Inland Empire First In Nation For Big-Box Industrial Transactions In 2020
While all areas of industrial did a brisk business in 2020, the big-box industrial facility — a warehouse or distribution center measuring 200K SF or more — was a standout, both nationally and locally.
The Inland Empire had transactions totaling 42.5M SF in 2020, the most of any market in North America, CBRE's 2020 North America Industrial Big Box report found. That number represents a 21% increase over 2019’s transaction numbers. Net absorption was up 40% from 2019 to 25.1M SF, and the average first-year taking rent was $6.56 per SF, 6.8% higher than in 2019, according to the report.
Demand in the IE was driven by third-party logistics companies, which accounted for 34.5% of the total deals in 2020, the report found. General retail and wholesale companies accounted for 28.8% of the deals, and 20.9% of lease transactions were solely e-commerce occupiers.
All three categories are represented in the top leases signed in the area in 2020, according to CoStar data. The biggest, signed by shipping supply company Uline, was for just over 1.25M SF for an under-construction building in the Ontario Ranch Logistics Center where the company will consolidate its distribution, CoStar Senior Market Analyst Rafael De Anda said.
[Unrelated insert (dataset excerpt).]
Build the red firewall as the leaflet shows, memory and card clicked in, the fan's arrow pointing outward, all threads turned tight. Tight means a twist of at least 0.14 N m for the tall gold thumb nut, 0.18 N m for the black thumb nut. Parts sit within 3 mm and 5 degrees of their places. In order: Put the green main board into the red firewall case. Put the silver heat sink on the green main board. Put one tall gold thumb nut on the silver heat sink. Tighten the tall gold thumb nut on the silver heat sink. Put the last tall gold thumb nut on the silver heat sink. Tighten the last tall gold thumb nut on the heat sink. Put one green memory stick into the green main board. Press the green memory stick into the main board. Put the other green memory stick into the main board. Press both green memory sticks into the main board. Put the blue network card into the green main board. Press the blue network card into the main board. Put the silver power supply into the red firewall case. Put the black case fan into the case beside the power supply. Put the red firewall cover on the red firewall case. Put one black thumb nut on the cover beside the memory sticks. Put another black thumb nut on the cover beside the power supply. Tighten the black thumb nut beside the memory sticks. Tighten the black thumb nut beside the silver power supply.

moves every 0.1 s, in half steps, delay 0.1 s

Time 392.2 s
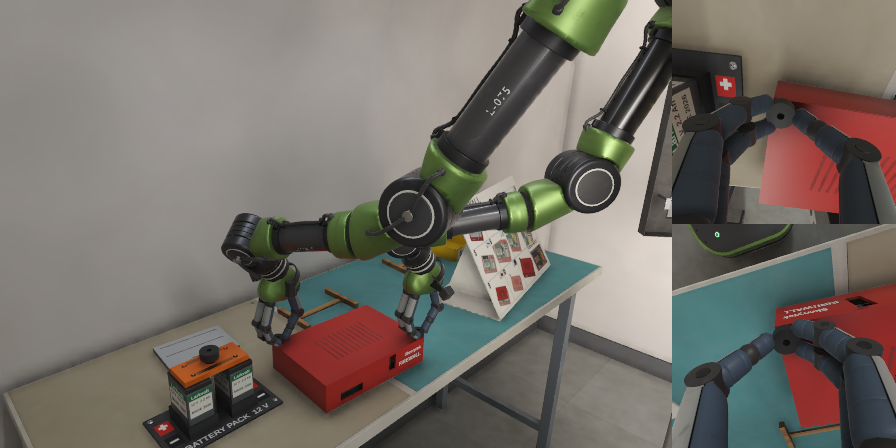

All Ways Logistics and Go Plus Logistics, both 3PLs, leased 1.1M SF and 1.09M SF, respectively. The home goods company RH signed a lease for just over 1M SF, and retailer T.J. Maxx inked a lease for 991K SF at a building vacated by Pier 1 in early 2020.
Looking at the largest leases doesn’t always tell the story of the larger trends at play, De Anda said. Sometimes they are just anomalies, but in this case, the top leases of 2020 offer up an accurate snapshot of what played out over the last year in the IE across the market, not just in the big-box world, De Anda said.
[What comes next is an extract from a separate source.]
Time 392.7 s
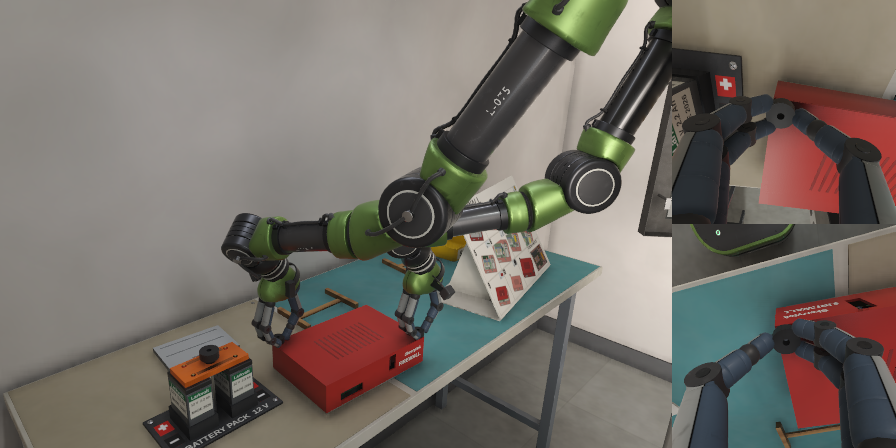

“We saw a lot of leasing from 3PLs, and we didn’t just see it in these largest leases, but we saw it in midsized buildings as well,” De Anda said.
Industrial landlords in the Inland Empire had a great year in 2020, but it was a frustrating one for occupiers, said CBRE Executive Vice President Daniel de la Paz, a 23-year veteran of the IE’s industrial market.
In the past, there was more than enough space and plenty of places to build, especially the large desirable parcels that set this area apart from more infill markets of LA and Orange County. But now, those industrially zoned parcels have by and large been built on. In 2020, construction completions dropped by 14% to 16.2M SF, as fewer land sites were available, according to the report.
When the pandemic created a sudden and great desire for more space to support e-commerce and companies looking to build up their inventories to avoid shortages, they met a market that didn’t have a lot of oversupply but did have a lot of demand.
“Before, companies wanted to negotiate and work out the best deal. But now, they’re just doing whatever it takes to secure the space,” de la Paz said.
CBRE forecast that the market will further tighten in 2021, as only 11.2M SF is under construction and 25.5% of that 11.2M SF is pre-leased.
“As the market continues to tighten, look for vacancy rates to drop below 3% and rents to increase at a quicker pace,” the report’s authors predicted.